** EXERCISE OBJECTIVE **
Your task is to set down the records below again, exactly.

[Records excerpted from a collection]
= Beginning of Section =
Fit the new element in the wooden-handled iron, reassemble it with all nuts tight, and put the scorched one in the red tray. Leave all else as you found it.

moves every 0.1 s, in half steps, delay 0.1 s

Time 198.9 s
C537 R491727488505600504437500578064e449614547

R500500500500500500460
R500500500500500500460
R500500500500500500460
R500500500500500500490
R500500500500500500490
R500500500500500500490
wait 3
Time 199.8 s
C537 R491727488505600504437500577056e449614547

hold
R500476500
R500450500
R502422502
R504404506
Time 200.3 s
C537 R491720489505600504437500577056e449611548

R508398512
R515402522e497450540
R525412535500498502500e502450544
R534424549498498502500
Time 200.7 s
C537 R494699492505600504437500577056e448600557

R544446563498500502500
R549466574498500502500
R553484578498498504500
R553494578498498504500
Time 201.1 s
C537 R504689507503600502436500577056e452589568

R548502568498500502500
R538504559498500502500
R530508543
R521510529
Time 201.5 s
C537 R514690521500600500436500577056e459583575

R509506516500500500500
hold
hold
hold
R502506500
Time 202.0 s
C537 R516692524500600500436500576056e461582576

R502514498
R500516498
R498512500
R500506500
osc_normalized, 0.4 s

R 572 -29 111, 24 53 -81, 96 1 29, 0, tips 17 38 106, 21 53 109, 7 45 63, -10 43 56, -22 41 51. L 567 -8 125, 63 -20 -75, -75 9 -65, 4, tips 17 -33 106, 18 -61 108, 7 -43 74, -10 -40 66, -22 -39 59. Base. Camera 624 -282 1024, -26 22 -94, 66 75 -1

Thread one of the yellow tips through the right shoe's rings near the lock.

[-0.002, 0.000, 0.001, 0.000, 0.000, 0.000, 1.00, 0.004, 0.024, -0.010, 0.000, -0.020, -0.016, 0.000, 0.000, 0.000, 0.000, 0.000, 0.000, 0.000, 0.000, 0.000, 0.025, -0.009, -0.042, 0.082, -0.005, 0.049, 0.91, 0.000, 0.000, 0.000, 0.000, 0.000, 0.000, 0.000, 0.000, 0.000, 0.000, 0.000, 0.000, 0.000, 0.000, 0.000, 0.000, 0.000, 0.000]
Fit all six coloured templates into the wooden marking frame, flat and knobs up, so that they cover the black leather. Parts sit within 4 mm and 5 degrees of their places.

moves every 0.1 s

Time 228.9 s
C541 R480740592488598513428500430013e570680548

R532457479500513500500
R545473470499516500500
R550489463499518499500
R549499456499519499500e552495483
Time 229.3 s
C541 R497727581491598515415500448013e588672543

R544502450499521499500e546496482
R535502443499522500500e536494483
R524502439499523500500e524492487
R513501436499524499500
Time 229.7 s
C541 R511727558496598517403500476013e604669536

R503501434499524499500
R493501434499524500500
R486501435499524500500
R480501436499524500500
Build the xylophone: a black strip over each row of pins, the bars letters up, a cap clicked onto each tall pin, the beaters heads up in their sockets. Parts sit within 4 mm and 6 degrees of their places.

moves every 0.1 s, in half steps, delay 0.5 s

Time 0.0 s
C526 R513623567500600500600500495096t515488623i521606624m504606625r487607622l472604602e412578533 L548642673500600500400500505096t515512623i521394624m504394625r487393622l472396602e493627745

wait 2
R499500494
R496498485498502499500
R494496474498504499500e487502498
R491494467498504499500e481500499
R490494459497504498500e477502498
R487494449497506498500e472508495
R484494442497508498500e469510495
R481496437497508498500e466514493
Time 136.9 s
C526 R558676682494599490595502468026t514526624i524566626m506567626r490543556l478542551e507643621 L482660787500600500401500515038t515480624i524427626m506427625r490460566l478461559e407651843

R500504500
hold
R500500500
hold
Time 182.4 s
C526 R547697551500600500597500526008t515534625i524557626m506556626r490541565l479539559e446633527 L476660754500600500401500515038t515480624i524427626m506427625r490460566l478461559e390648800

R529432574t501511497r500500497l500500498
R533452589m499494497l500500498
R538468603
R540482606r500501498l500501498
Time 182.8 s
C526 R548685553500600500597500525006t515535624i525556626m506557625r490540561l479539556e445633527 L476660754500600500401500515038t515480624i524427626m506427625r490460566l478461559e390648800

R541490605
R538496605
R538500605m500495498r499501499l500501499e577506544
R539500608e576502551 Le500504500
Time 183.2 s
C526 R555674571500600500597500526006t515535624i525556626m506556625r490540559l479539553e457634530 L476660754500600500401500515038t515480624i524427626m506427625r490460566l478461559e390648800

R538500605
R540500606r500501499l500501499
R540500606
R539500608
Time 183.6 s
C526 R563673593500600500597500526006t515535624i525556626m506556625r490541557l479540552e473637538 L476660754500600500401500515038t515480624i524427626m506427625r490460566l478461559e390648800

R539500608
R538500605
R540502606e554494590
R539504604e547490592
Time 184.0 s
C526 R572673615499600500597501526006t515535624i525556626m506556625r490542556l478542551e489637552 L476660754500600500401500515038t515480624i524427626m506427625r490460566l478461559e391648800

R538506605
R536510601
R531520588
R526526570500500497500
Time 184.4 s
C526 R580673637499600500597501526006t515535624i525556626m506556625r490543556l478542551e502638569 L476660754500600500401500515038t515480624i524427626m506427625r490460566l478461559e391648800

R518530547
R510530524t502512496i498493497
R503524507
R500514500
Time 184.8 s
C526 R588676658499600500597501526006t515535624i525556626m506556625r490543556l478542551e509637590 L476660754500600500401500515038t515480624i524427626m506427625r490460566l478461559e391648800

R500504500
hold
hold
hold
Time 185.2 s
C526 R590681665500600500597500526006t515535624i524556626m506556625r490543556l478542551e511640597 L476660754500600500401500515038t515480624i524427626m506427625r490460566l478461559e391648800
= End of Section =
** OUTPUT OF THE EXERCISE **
Fit the new element in the wooden-handled iron, reassemble it with all nuts tight, and put the scorched one in the red tray. Leave all else as you found it.

moves every 0.1 s, in half steps, delay 0.1 s

Time 198.9 s
C537 R491727488505600504437500578064e449614547

R500500500500500500460
R500500500500500500460
R500500500500500500460
R500500500500500500490
R500500500500500500490
R500500500500500500490
wait 3
Time 199.8 s
C537 R491727488505600504437500577056e449614547

hold
R500476500
R500450500
R502422502
R504404506
Time 200.3 s
C537 R491720489505600504437500577056e449611548

R508398512
R515402522e497450540
R525412535500498502500e502450544
R534424549498498502500
Time 200.7 s
C537 R494699492505600504437500577056e448600557

R544446563498500502500
R549466574498500502500
R553484578498498504500
R553494578498498504500
Time 201.1 s
C537 R504689507503600502436500577056e452589568

R548502568498500502500
R538504559498500502500
R530508543
R521510529
Time 201.5 s
C537 R514690521500600500436500577056e459583575

R509506516500500500500
hold
hold
hold
R502506500
Time 202.0 s
C537 R516692524500600500436500576056e461582576

R502514498
R500516498
R498512500
R500506500
osc_normalized, 0.4 s

R 572 -29 111, 24 53 -81, 96 1 29, 0, tips 17 38 106, 21 53 109, 7 45 63, -10 43 56, -22 41 51. L 567 -8 125, 63 -20 -75, -75 9 -65, 4, tips 17 -33 106, 18 -61 108, 7 -43 74, -10 -40 66, -22 -39 59. Base. Camera 624 -282 1024, -26 22 -94, 66 75 -1

Thread one of the yellow tips through the right shoe's rings near the lock.

[-0.002, 0.000, 0.001, 0.000, 0.000, 0.000, 1.00, 0.004, 0.024, -0.010, 0.000, -0.020, -0.016, 0.000, 0.000, 0.000, 0.000, 0.000, 0.000, 0.000, 0.000, 0.000, 0.025, -0.009, -0.042, 0.082, -0.005, 0.049, 0.91, 0.000, 0.000, 0.000, 0.000, 0.000, 0.000, 0.000, 0.000, 0.000, 0.000, 0.000, 0.000, 0.000, 0.000, 0.000, 0.000, 0.000, 0.000]
Fit all six coloured templates into the wooden marking frame, flat and knobs up, so that they cover the black leather. Parts sit within 4 mm and 5 degrees of their places.

moves every 0.1 s

Time 228.9 s
C541 R480740592488598513428500430013e570680548

R532457479500513500500
R545473470499516500500
R550489463499518499500
R549499456499519499500e552495483
Time 229.3 s
C541 R497727581491598515415500448013e588672543

R544502450499521499500e546496482
R535502443499522500500e536494483
R524502439499523500500e524492487
R513501436499524499500
Time 229.7 s
C541 R511727558496598517403500476013e604669536

R503501434499524499500
R493501434499524500500
R486501435499524500500
R480501436499524500500
Build the xylophone: a black strip over each row of pins, the bars letters up, a cap clicked onto each tall pin, the beaters heads up in their sockets. Parts sit within 4 mm and 6 degrees of their places.

moves every 0.1 s, in half steps, delay 0.5 s

Time 0.0 s
C526 R513623567500600500600500495096t515488623i521606624m504606625r487607622l472604602e412578533 L548642673500600500400500505096t515512623i521394624m504394625r487393622l472396602e493627745

wait 2
R499500494
R496498485498502499500
R494496474498504499500e487502498
R491494467498504499500e481500499
R490494459497504498500e477502498
R487494449497506498500e472508495
R484494442497508498500e469510495
R481496437497508498500e466514493
Time 136.9 s
C526 R558676682494599490595502468026t514526624i524566626m506567626r490543556l478542551e507643621 L482660787500600500401500515038t515480624i524427626m506427625r490460566l478461559e407651843

R500504500
hold
R500500500
hold
Time 182.4 s
C526 R547697551500600500597500526008t515534625i524557626m506556626r490541565l479539559e446633527 L476660754500600500401500515038t515480624i524427626m506427625r490460566l478461559e390648800

R529432574t501511497r500500497l500500498
R533452589m499494497l500500498
R538468603
R540482606r500501498l500501498
Time 182.8 s
C526 R548685553500600500597500525006t515535624i525556626m506557625r490540561l479539556e445633527 L476660754500600500401500515038t515480624i524427626m506427625r490460566l478461559e390648800

R541490605
R538496605
R538500605m500495498r499501499l500501499e577506544
R539500608e576502551 Le500504500
Time 183.2 s
C526 R555674571500600500597500526006t515535624i525556626m506556625r490540559l479539553e457634530 L476660754500600500401500515038t515480624i524427626m506427625r490460566l478461559e390648800

R538500605
R540500606r500501499l500501499
R540500606
R539500608
Time 183.6 s
C526 R563673593500600500597500526006t515535624i525556626m506556625r490541557l479540552e473637538 L476660754500600500401500515038t515480624i524427626m506427625r490460566l478461559e390648800

R539500608
R538500605
R540502606e554494590
R539504604e547490592
Time 184.0 s
C526 R572673615499600500597501526006t515535624i525556626m506556625r490542556l478542551e489637552 L476660754500600500401500515038t515480624i524427626m506427625r490460566l478461559e391648800

R538506605
R536510601
R531520588
R526526570500500497500
Time 184.4 s
C526 R580673637499600500597501526006t515535624i525556626m506556625r490543556l478542551e502638569 L476660754500600500401500515038t515480624i524427626m506427625r490460566l478461559e391648800

R518530547
R510530524t502512496i498493497
R503524507
R500514500
Time 184.8 s
C526 R588676658499600500597501526006t515535624i525556626m506556625r490543556l478542551e509637590 L476660754500600500401500515038t515480624i524427626m506427625r490460566l478461559e391648800

R500504500
hold
hold
hold
Time 185.2 s
C526 R590681665500600500597500526006t515535624i524556626m506556625r490543556l478542551e511640597 L476660754500600500401500515038t515480624i524427626m506427625r490460566l478461559e391648800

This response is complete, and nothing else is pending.